On 06/12/2017 05:31 PM, Arafel wrote:
Hi,
I've found a strange problem, and I'm not sure if it's a bug. To give a
bit of background, I'm implementing a multi-threaded producer-consumer
where the next work item to be picked depends not only on the "waiting
queue", but also on what else is being run (and potentially where) at
the same moment, so things like "sort"'ing the queue won't probably
work, because I don't think you use a delegate as a predicate for "sort"
(that's what I think it would be needed to get the extra context
information).
The idea here is that the "chooser" function returns the *index* of the
work item to be picked.
So, the reduced problem looks like this (I've removed the extra
information about the running jobs to make the example simpler):
```
enum defaultChooser(T) = function size_t(T[] queue) {
return 0;
};
struct S(T, size_t function(T[]) chooser = defaultChooser!T) {
}
void main() {
S!int s;
}
```
this fails and I get this:
Error: template instance S!int does not match template declaration
S(T, ulong function(T[]) chooser = defaultChooser!T)

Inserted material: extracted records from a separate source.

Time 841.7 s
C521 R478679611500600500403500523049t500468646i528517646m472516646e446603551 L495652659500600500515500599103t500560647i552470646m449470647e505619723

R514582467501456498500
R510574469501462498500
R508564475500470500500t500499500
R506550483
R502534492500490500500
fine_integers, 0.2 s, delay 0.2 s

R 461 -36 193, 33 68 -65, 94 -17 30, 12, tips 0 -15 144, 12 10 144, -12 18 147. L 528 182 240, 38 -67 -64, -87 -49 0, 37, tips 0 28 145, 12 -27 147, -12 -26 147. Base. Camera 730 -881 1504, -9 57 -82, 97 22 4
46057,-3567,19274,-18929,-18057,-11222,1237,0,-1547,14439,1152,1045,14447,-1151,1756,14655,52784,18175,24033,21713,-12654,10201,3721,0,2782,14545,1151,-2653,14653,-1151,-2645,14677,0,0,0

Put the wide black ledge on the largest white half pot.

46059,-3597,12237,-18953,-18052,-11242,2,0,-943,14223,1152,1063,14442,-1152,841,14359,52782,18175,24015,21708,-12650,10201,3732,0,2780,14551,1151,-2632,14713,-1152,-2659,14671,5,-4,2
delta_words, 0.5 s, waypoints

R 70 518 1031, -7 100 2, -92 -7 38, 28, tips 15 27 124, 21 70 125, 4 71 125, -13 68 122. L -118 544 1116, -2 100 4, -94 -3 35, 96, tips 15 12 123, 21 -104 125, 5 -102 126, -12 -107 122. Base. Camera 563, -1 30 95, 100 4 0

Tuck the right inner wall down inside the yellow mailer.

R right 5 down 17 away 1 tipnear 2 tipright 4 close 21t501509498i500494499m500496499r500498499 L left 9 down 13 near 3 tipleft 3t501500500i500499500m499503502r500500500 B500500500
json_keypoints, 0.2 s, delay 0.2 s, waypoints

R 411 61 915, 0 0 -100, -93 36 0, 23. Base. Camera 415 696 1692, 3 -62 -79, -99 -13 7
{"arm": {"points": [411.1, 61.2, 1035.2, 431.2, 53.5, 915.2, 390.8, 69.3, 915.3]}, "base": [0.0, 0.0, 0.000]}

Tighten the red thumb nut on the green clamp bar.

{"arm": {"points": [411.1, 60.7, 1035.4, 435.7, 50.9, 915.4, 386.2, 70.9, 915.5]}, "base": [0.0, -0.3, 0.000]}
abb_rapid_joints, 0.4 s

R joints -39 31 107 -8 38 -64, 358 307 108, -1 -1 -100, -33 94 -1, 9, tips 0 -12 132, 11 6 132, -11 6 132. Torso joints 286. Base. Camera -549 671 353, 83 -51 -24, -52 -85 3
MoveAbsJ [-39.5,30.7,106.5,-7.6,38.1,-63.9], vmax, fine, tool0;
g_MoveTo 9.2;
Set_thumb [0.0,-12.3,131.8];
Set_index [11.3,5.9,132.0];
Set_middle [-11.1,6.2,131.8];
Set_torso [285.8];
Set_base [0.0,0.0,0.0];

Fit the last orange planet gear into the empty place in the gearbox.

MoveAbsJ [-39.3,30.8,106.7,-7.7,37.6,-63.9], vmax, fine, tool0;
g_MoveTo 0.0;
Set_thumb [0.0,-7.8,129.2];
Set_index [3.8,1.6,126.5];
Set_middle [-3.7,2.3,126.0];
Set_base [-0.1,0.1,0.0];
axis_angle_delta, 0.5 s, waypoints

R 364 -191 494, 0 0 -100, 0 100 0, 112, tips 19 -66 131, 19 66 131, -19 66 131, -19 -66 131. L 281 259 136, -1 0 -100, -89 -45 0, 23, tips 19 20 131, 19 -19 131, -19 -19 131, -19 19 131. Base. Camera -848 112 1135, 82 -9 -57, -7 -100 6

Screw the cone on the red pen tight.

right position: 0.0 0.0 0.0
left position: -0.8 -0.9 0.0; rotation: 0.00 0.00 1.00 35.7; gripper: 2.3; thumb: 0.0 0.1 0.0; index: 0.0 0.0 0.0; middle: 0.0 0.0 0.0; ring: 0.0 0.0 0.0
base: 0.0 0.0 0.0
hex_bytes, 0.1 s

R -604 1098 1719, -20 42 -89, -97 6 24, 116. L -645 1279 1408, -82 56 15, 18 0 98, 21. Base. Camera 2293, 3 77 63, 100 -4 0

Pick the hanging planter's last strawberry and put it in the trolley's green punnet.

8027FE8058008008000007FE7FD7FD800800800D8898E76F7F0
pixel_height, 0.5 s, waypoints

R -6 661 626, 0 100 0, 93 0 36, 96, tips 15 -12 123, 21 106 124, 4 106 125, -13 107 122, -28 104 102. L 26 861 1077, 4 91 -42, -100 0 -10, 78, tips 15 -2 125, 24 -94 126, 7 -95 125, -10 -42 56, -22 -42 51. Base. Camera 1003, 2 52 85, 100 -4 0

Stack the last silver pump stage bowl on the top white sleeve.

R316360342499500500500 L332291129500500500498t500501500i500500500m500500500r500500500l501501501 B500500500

If instead of returning the index the actual item is returned, it works!
```
enum defaultChooser(T) = function T(T[] queue) {
return queue[0];
};
struct S(T, T function(T[]) chooser = defaultChooser!T) {
}
void main() {
S!int s;
}
```
As you can see, the only change is the type the function returns, but I
don't see how it should make any difference.
Also, changing from "enum" to "static immutable", or even removing the
"enum" and directly embedding the function literal doesn't seem to make
any difference.
Any ideas on what might be going on??
Even more strange:
```
enum defaultChooser(T) = function size_t(T[] queue) {
return 0;
};
static assert (is (typeof(defaultChooser!int) == size_t function(int[]
queue) pure nothrow @nogc @safe));
struct S(T, size_t function(T[] queue) pure nothrow @nogc @safe chooser) {
}
void main() {
S!(int, defaultChooser!int) s;
}
```
The static assert passes (tried with the wrong values), yet I get this
error message:
Error: template instance S!(int, function ulong(int[] queue) => 0LU) does not match template declaration S(T, ulong function(T[] queue) pure nothrow @nogc @safe chooser)
Am I missing something fundamental? But then, why does it work if I
change the return type in the template parameter?